Stage 1 hypertension (HTN)
- SBP of 120-139 mm Hg or DBP of 80-89 mm Hg
Stage 2 HTN
- SBP of 140-159 mm Hg or DBP of 90-99 mm Hg
- SBP ≥160 mm Hg or DBP ≥100 mm Hg
What is stage 2 HTN?
Stage 1 hypertension (HTN)
- SBP of 120-139 mm Hg or DBP of 80-89 mm Hg
Stage 2 HTN
- SBP of 140-159 mm Hg or DBP of 90-99 mm Hg
- SBP ≥160 mm Hg or DBP ≥100 mm Hg
List the five important environmental causal factors of primary HTN
- Excessive weight
- Sedentary lifestyle
- Excessive sodium intake
- Inadequate intake of fruits, vegetables, and potassium
- Excessive alcohol intake
How do you diagnose HTN?
- Two or more properly measured elevated BPs on each of two or more office visits
A patient with HTN typically has NO symptoms. True or false?
- True.
- However, evidence of end-organ damage may appear as the disease progresses.
- Assess symptoms at each visit: chest pain, shortness of breath, abdominal pain, oliguria, headache, dizziness/syncope, vision changes.
What are the goals of the history and physical examination for a patient with HTN?

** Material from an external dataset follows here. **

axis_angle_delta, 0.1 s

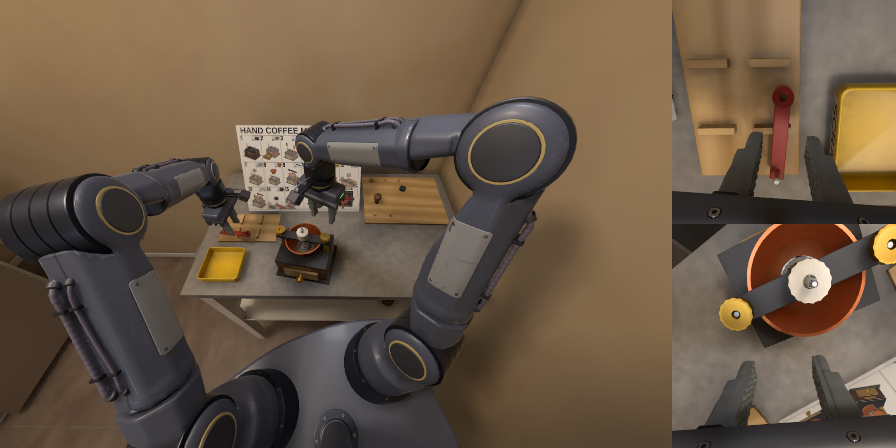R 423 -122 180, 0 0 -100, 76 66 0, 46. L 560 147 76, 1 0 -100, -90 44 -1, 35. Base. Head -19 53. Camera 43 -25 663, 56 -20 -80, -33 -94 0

- Assess adequacy of disease management and factors that affect prognosis (medications, lifestyle, etc)
- identify co-morbidities
- assess overall cardiovascular disease (CVD) risk
- assess the extent of end-organ damage
- rule out secondary causes of HTN
What physical examination components are especiallly important to document in the initial assesment of patient with HTN?
- Vital signs (including BP in all extremities and body mass index)
- cardiopulmonary exam
- neck exam (thyroid, carotids)
- optic fundi
- abdominal exam (check for aneurysm, renal/femoral bruits, organomegaly)
- extremities (pulses, check for edema)
- neurologic exam
Effectively controlling BP reduces patient morbidity and mortality by decreasing the incidence of what medical conditions?
- CVD
- transient ischemic attack/stroke
- aneurysms, dementia
- retinopathy
- chronic kidney disease (CKD)
BP control decreases the incidence of what specific cardiovascular diseases?
- Heart failure
- left ventricular hypertrophy
- cardiomyopathy
- myocardial infarction
- peripheral vascular disease
The relationship between elevated BP and CVD is independent of other risk factors for CVD. True or false?
True
Beginning at a BP of 115/75 mm Hg, each incremental increase in BP of 20/10 mm Hg doubles the risk of CVD. True or false?
True
What tests should be performed in patients with HTN before initiating therapy?
- EKG
- blood glucose and hematocrit
- serum potassium and calcium
- creatinine (or calculated GFR)
- fasting lipid profile
- urinalysis
- urine albumin excretion, or albumin to creatinine ratio (optional)
How often should potassium and creatinine be measured/ tested after initial diagnosis?
- Twice a year (additional periodic labs are based on co-morbidities)
How do you measure albumin in the urine?
- Spot urine albumin to urine creatinine ratio (24-hour urine collection is not necessary)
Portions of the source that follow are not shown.